Only one aspect of the article caught Ellsbeth’s eye.

It was a quote from one of Catherine’s friends: “I’m still in shock.

I just never thought Catherine would ever do something like this.

Friday night, we went out together to a party on Governor Street. Saturday morning, she was dead.”

Ellsbeth lived on Governor. About half of the street was graduate student housing.

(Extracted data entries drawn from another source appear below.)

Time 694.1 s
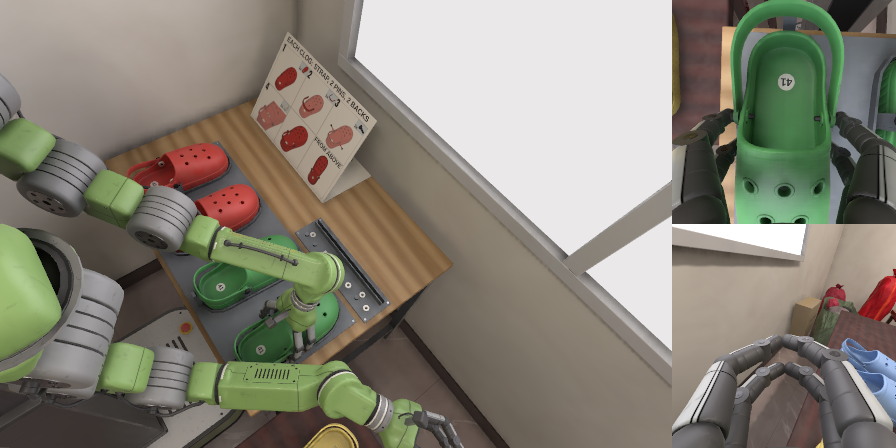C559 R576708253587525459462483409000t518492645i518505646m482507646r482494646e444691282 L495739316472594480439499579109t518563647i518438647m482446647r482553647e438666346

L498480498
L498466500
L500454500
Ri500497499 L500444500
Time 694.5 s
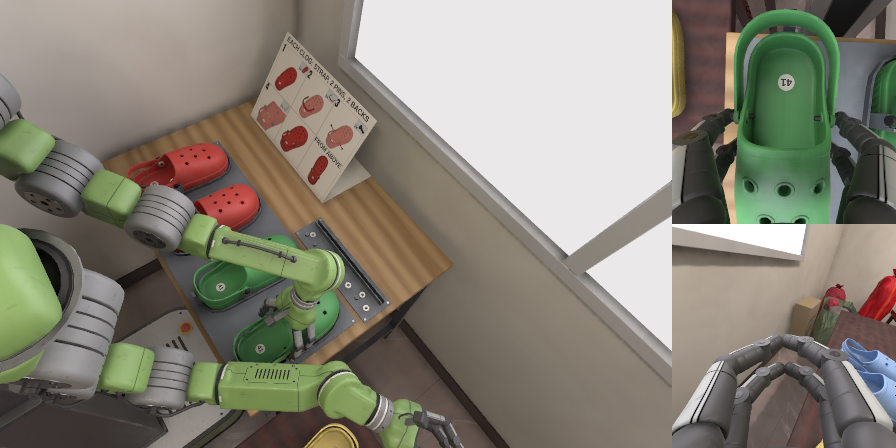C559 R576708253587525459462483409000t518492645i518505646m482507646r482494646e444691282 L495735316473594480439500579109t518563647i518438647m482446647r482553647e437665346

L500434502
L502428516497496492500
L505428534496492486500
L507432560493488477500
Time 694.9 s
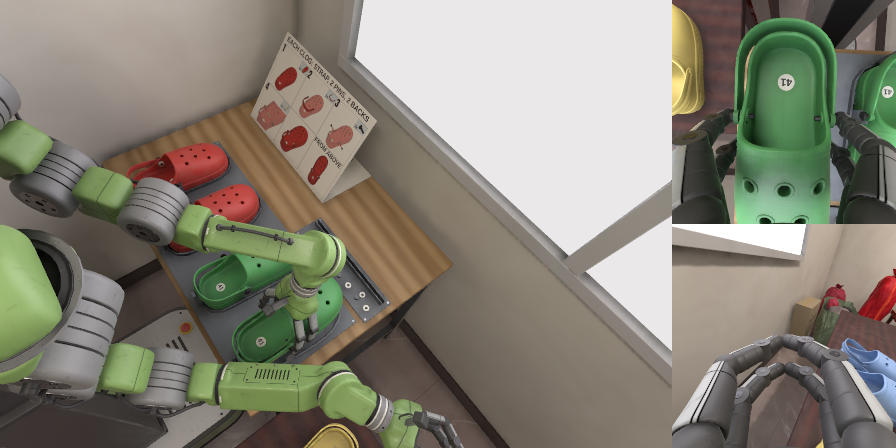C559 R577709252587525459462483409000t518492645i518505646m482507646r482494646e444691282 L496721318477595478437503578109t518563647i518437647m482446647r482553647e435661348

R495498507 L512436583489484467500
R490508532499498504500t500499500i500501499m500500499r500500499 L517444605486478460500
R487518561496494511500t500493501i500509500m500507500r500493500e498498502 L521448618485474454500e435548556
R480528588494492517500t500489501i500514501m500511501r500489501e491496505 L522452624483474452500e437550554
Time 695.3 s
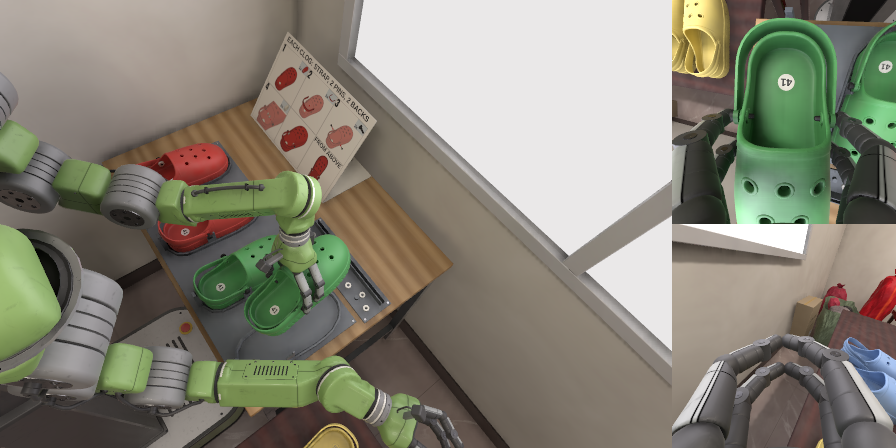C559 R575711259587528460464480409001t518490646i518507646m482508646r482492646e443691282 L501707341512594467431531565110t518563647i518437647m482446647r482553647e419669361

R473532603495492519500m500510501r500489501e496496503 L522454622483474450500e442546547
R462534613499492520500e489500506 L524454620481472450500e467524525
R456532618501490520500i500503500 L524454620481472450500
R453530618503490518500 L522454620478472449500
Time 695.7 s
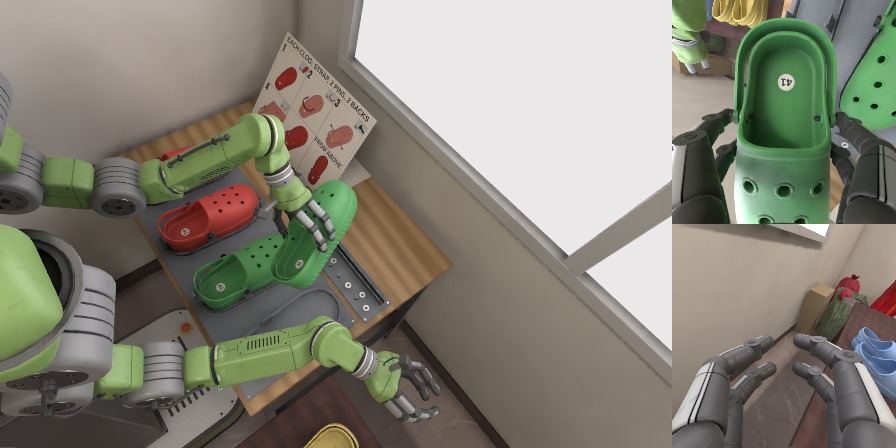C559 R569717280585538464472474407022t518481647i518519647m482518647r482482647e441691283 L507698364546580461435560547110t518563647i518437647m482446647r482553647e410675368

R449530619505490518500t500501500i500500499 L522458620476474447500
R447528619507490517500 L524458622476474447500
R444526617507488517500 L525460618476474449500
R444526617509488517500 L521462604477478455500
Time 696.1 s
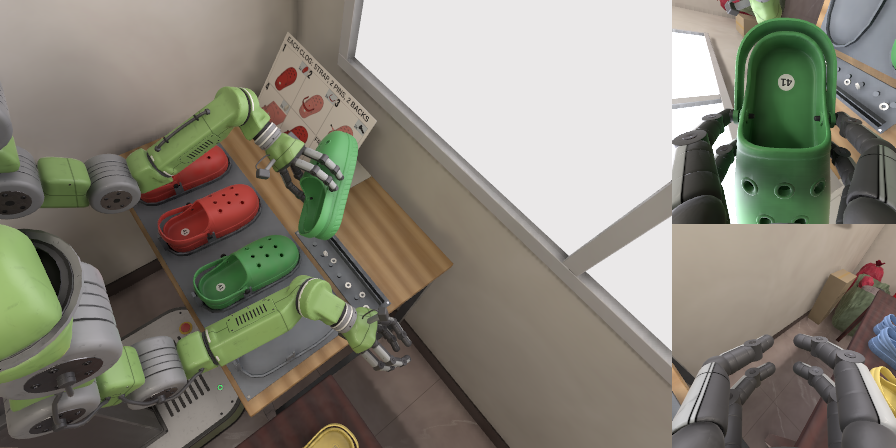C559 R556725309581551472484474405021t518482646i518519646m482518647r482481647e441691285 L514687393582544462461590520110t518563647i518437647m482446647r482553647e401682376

The other half was dotted with aging Victorian homes occupied by locals or junior professors.

It was not a street any undergraduate would ever trek to in order to attend a party.

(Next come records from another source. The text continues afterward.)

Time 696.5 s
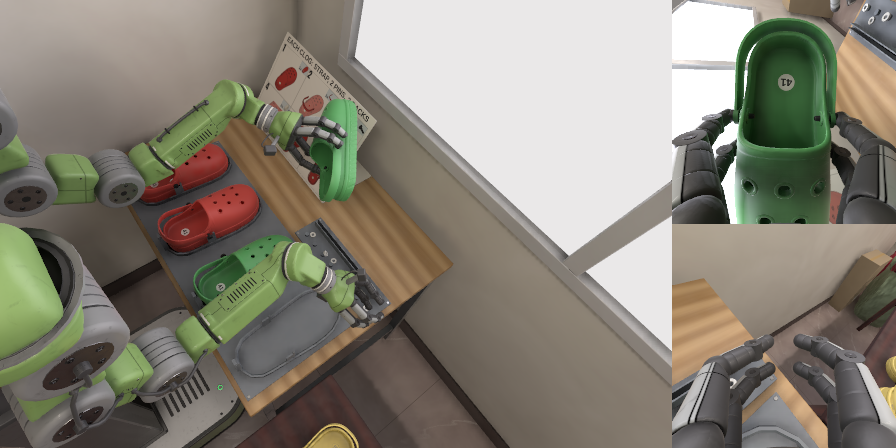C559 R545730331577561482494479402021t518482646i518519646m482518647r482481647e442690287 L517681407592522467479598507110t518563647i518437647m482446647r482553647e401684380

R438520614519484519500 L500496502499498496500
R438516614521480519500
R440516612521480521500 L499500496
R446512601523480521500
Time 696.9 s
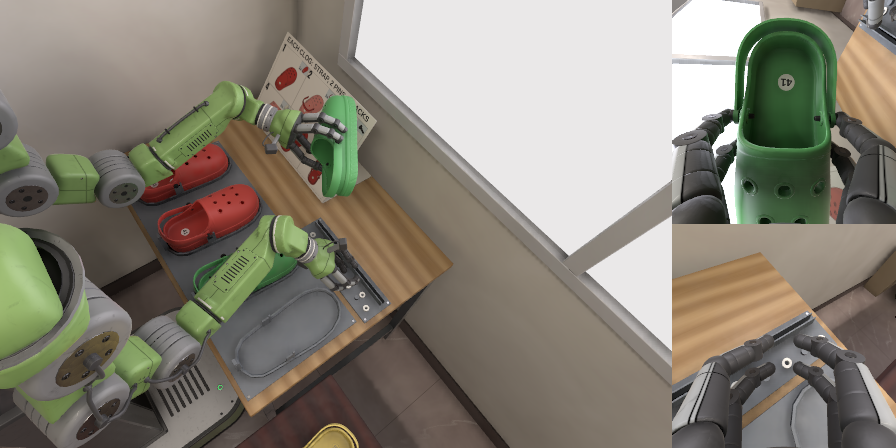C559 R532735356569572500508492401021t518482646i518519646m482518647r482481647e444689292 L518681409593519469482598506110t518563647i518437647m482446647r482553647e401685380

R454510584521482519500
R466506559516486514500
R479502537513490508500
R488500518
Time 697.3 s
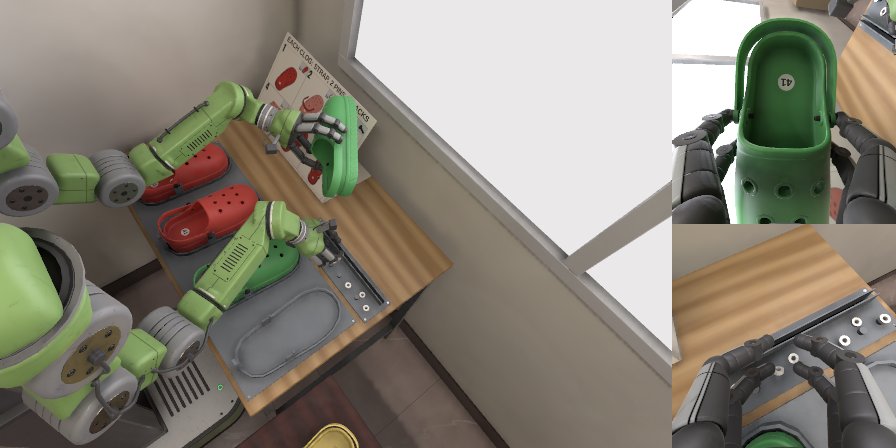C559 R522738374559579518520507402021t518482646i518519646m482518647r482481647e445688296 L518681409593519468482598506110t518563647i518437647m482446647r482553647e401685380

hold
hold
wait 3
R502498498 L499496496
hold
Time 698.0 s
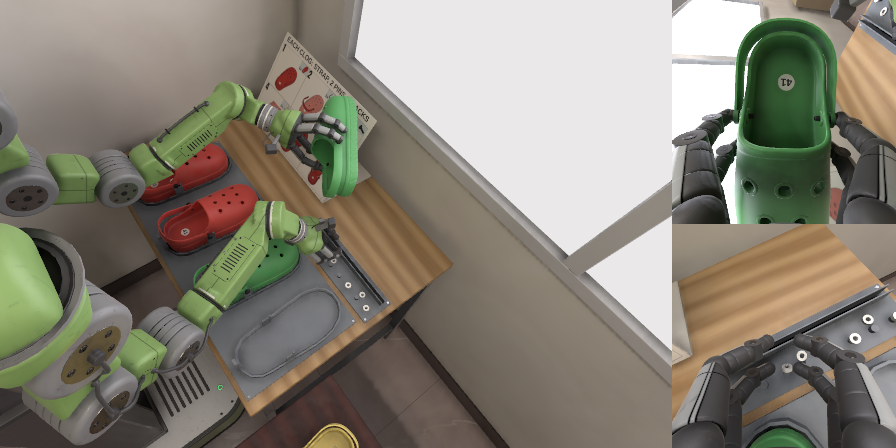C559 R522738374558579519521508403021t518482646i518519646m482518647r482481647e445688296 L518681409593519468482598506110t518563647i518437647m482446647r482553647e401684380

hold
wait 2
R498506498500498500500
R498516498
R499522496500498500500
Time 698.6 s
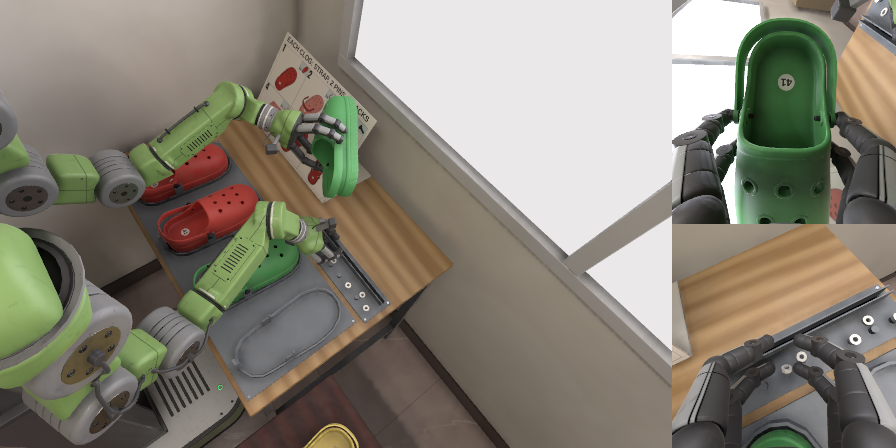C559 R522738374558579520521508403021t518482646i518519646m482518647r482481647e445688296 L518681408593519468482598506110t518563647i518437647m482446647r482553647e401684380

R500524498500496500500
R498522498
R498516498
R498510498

Unless they were going to a party at Banestooth.

There were frustratingly few articles about Catherine Teale in the archives.

Her obituary had just two photos of her—what appeared to be a senior class picture, and a photo of Catherine in a tank top, her hair in a braid, sitting on a rock and grinning, face flushed having reached a mountain peak after a hike.

Ellsbeth needed more. She needed the police report. She needed photographs of the scene. The compounding clay seemed to vibrate in her pocket. She began making mental plans to go back to the police station, but as it turned out she didn’t need to.

While she scrolled, she found a link to a forum she didn’t recognize.

i was there the day catherine teale died. i was fucking there.

You saw her fall?

no, but i saw her body at the bottom of the library. fucking gnarly.

Pics or it didn’t happen.

She was in my freshman dorm. She was nice. RIP. don’t ask for pics of a fucking dead girl!!!!!

:’(((((( pics.

The last comment was a hyperlink. Ellsbeth held her breath and clicked.

The photos were taken on a cellphone, through police tape.

Catherine Teale’s body was bloodied and twisted like a circus performer on dark pavement slick with blood and blackened snow.

Her dark braid covered her face, but still, Ellsbeth had to turn away from the photos several times before her stomach settled enough to let her look in earnest.

There were cuts across her bare arms, and a sickening pool of blood so dark on the concrete that it looked brown, soaking into her jeans.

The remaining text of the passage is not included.